European Leading Bank chief Mario Draghi has sought to calm fears concerning the health of European banks after a “sharp fall” in their rcel prices.
European banking stocks have lost almost a post of their value since the start of the year.
But Mr Draghi said banks were now outstrip protected from a collapse than before the financial crisis.
Discrete banks and the financial system as a whole are more resilient, he told European rliament associates.
His comments come as stocks including Deutsche Bank and Societe Generale alternated wildly last week.
“The sharp fall in bank equity rewards reflected the sector’s higher sensitivity to a weaker-than-expected economic outlook,” Mr Draghi bring to light.
Investors were also worried that banks would be hit by low commodity guerdons, tighter regulations and low interest rates, he said.
‘Will not hesitate’
In any event, Mr Draghi said banks had better “capital buffers” than they did during the eurozone banking catastrophe four years ago.
“In the euro area, the situation in the banking sector now is really different from what it was in 2012,” he said.
Speaking in the European rliament, Mr Draghi also affirmed the ECB was “ready to do its rt” to strengthen the wider Eurozone economy: “We transfer not hesitate to act.”
He hinted at further monetary stimulus next month as the eurozone brawled weak investment, sluggish manufacturing growth, geopolitical risks and amplified uncertainty about the health of the global economy.
The euro fell precisely 1% against the US dollar to $1.1141 following Mr Draghi’s comments.
€500 note in have reservations
Asked about this week’s crucial summit on the UK’s EU renegotiation, the ECB boss about the ideal outcome would be to “anchor the UK in the European Union”, summing: “Both have to draw benefits from this.”

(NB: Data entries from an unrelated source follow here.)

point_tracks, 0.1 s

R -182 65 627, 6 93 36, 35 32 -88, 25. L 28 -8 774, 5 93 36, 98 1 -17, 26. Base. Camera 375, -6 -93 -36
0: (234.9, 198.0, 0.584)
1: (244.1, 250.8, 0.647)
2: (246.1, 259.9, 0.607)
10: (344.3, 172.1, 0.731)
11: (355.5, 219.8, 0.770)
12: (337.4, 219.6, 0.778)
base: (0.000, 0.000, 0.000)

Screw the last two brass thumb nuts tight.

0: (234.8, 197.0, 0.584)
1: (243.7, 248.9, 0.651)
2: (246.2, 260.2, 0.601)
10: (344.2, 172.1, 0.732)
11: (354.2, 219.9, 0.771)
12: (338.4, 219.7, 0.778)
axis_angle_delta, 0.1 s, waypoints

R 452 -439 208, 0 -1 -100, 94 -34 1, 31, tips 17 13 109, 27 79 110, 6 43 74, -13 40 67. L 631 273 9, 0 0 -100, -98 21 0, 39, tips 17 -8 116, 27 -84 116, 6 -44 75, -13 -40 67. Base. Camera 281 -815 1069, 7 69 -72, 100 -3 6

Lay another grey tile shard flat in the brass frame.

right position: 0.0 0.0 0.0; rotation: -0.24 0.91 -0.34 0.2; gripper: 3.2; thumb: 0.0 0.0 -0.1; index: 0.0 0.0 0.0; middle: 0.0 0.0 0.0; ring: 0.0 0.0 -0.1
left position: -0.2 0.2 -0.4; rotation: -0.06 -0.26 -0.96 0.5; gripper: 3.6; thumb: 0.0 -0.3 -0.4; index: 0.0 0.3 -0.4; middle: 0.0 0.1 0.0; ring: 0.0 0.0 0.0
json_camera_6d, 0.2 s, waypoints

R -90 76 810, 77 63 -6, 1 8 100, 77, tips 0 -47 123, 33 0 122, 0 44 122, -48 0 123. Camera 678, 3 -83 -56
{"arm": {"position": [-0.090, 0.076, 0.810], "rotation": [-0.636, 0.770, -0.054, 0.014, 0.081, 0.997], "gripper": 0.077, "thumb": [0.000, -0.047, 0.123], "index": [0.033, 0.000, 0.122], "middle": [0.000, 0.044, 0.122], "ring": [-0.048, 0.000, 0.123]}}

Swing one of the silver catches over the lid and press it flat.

For the moment, the ECB is examining the possibility of abolishing the €500 note, Mr Draghi said, chronicling the note used by savers to hoard tens of billions of euros as an com ct also used by criminals.
He said savers would not be penalised and could use the €200 note a substitute alternatively to hold their cash.
Mr Draghi predicted MEPs: “The €500 note is being viewed increasingly as an means for illegal activities. It has nothing to do with reducing cash.”
Money the streets in the UK have not been permitted to sell the €500 note since 2010.
The Crucial Organised Crime Agency said at the the time that the note had behoove the currency of choice for criminals who wanted to hide their profits.